Pada saat yang sama, deepfake menjadi keprihatinan utama dengan adanya pemilihan umum di banyak negara, termasuk Amerika Serikat. Bulan lalu, panggilan robocall yang dihasilkan oleh AI yang menampilkan deepfake Joe Biden palsu digunakan untuk menyebarkan disinformasi pemilihan. Taylor Swift juga baru-baru ini menjadi target deepfake porn yang dihasilkan menggunakan alat gambar AI yang tersedia luas.
“Gambar deepfake tentu merupakan sesuatu yang kami temukan mengkhawatirkan dan menggelisahkan,” kata Ben Buchanan, Penasihat Khusus AI Gedung Putih, dalam wawancara baru-baru ini dengan WIRED. Deepfake Swift “adalah titik data kunci dalam tren yang secara proporsional mempengaruhi perempuan dan gadis, yang secara berlebihan menjadi sasaran pelecehan dan penyalahgunaan online,” katanya.
Sebuah Institut Keselamatan AI AS yang baru, yang dibentuk berdasarkan perintah eksekutif Gedung Putih yang dikeluarkan pada Oktober tahun lalu, saat ini sedang mengembangkan standar untuk memberi tanda air pada media yang dihasilkan oleh AI. Meta, Google, Microsoft, dan perusahaan teknologi lainnya juga sedang mengembangkan teknologi yang dirancang untuk mendeteksi pemalsuan AI dalam apa yang menjadi perlombaan senjata AI yang berisiko tinggi.
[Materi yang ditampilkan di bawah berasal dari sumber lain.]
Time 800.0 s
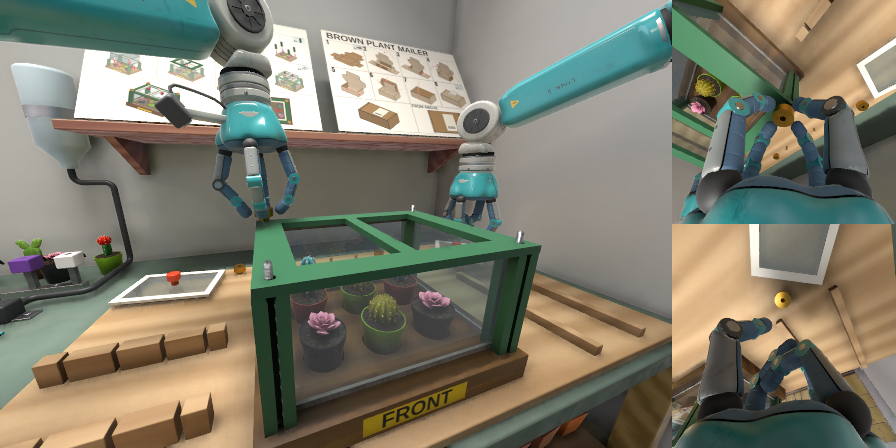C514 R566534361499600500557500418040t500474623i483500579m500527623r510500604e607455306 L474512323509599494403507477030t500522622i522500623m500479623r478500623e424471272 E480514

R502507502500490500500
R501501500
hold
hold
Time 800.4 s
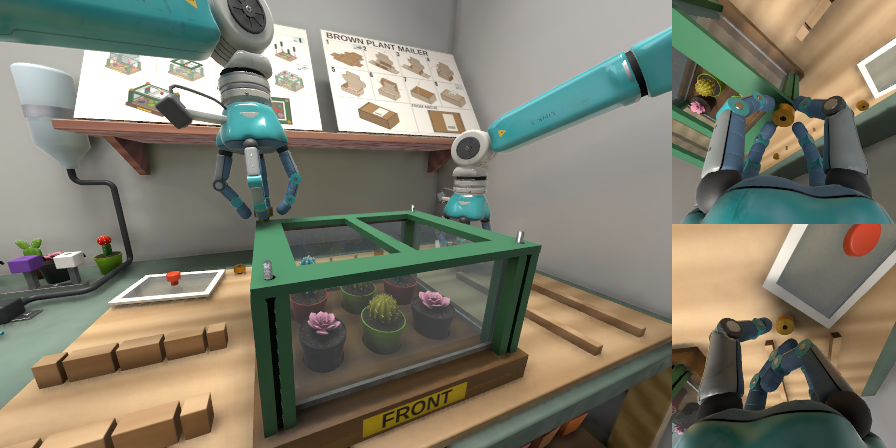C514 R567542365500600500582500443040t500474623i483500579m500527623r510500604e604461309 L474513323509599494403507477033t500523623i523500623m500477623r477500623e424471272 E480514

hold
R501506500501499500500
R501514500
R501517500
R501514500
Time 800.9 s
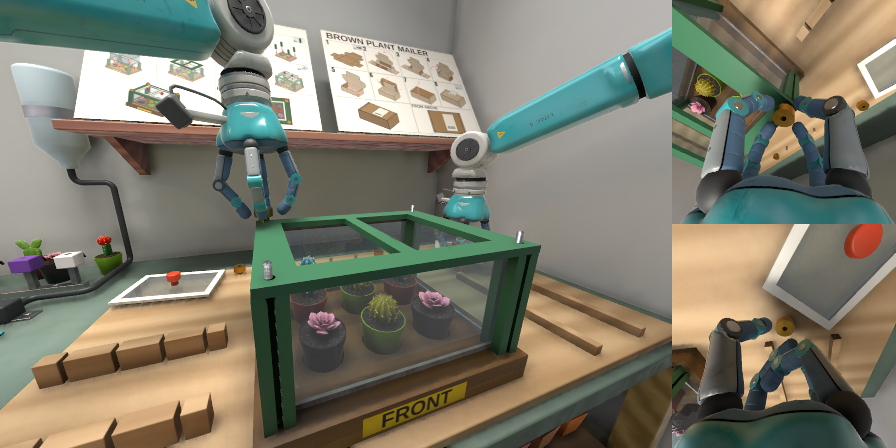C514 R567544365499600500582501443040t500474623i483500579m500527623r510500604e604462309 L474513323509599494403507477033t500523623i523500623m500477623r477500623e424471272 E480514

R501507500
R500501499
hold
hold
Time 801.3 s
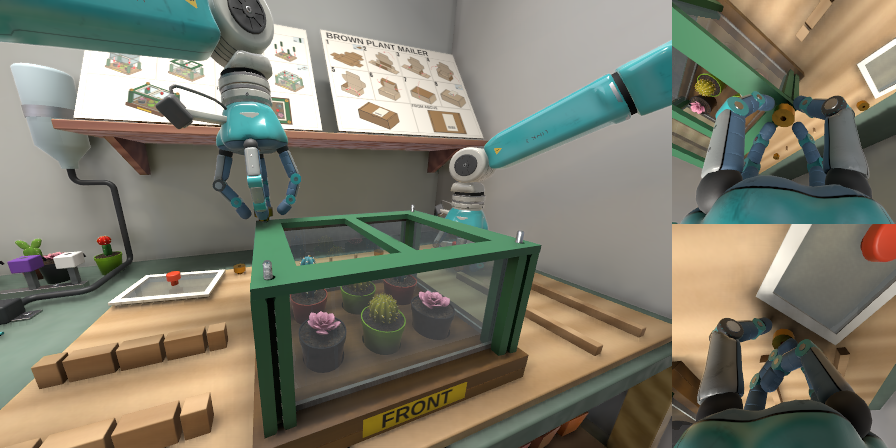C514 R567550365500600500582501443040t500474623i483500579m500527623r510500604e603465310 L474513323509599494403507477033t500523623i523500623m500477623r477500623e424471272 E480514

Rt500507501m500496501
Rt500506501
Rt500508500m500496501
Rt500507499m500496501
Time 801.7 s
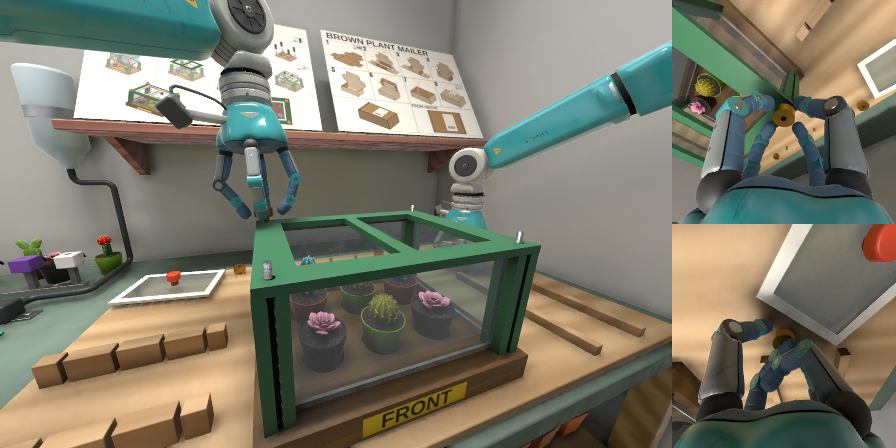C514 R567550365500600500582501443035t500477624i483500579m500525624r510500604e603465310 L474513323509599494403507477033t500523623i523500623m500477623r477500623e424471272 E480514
Namun, beberapa penggunaan politik deepfakery menyoroti potensi ganda teknologi ini.
Imran Khan, mantan perdana menteri Pakistan, memberikan pidato yang menggugah semangat kepada pengikut partainya pada hari Sabtu lalu meskipun dia terjebak di balik jeruji besi. Bintang kriket terkenal ini, yang dipenjara dalam apa yang partainya gambarkan sebagai kudeta militer, memberikan pidatonya menggunakan perangkat lunak deepfake yang menciptakan salinan yang meyakinkan dari dirinya duduk di belakang meja dan mengucapkan kata-kata yang sebenarnya tidak pernah diucapkannya.
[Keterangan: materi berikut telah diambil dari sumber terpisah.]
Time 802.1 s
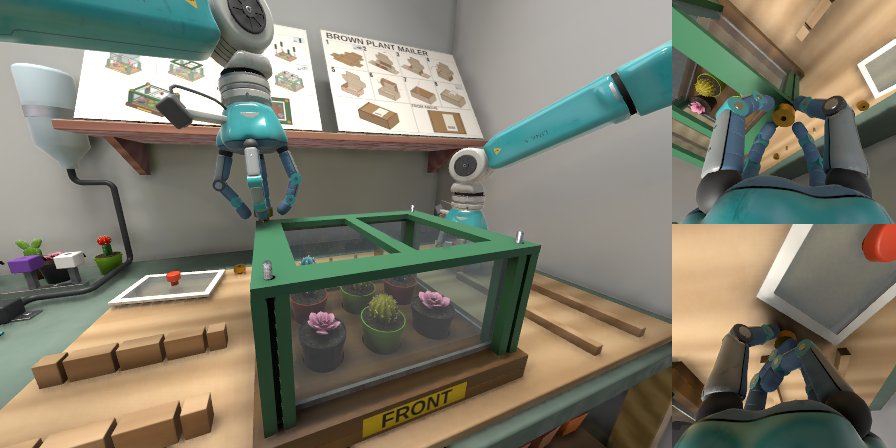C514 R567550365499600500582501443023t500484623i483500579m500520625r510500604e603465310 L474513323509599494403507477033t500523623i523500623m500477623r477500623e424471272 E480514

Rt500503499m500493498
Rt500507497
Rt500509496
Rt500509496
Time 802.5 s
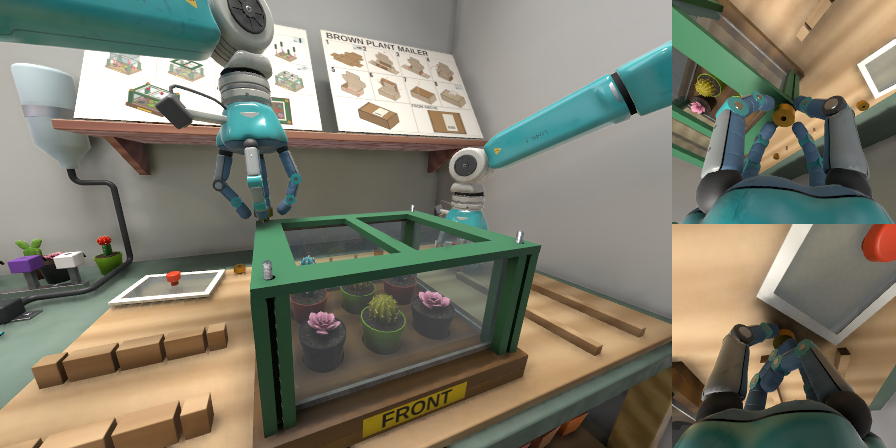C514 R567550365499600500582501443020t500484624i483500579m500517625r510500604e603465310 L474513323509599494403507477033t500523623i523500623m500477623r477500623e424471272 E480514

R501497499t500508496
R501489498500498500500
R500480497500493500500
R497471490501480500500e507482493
Seiring dengan peningkatan manipulasi video yang didukung AI dan semakin mudah digunakan, minat bisnis dan konsumen terhadap penggunaan yang sah dari teknologi ini kemungkinan akan meningkat. Raksasa teknologi Tiongkok, Baidu, baru-baru ini mengembangkan cara bagi pengguna aplikasi chatbot-nya untuk membuat deepfake untuk mengirimkan ucapan Tahun Baru Imlek.
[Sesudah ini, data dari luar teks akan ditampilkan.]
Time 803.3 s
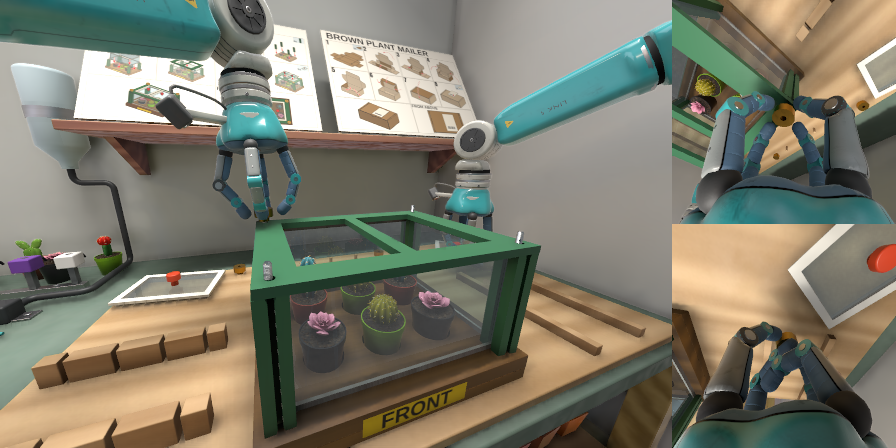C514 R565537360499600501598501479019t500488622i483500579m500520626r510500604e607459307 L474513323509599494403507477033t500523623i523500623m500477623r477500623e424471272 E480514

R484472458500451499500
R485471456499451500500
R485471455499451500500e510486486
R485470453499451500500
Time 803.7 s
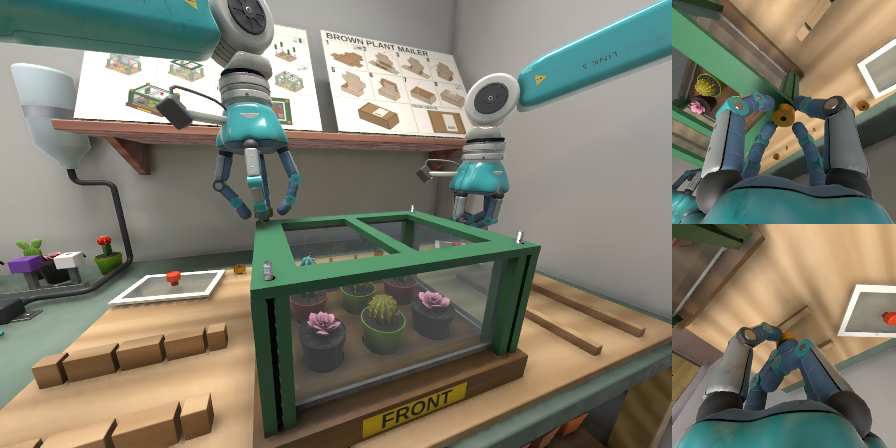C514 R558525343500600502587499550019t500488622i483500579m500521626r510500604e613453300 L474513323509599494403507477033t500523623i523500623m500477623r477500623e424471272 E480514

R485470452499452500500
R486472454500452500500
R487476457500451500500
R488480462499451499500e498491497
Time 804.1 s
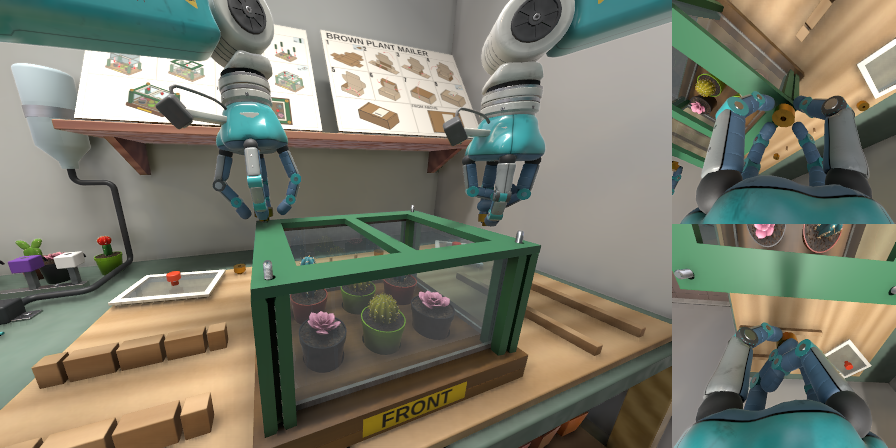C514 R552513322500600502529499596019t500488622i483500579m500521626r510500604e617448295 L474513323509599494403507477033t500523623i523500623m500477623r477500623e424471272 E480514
Bahkan bagi mereka yang mengadopsi teknologi ini secara awal, potensi penyalahgunaan tidak sepenuhnya diabaikan. “Tidak diragukan lagi bahwa keamanan harus menjadi yang utama,” kata Scaff dari Accenture. “Setelah Anda memiliki kembaran sintetis, Anda dapat membuatnya melakukan dan mengatakan apa saja.”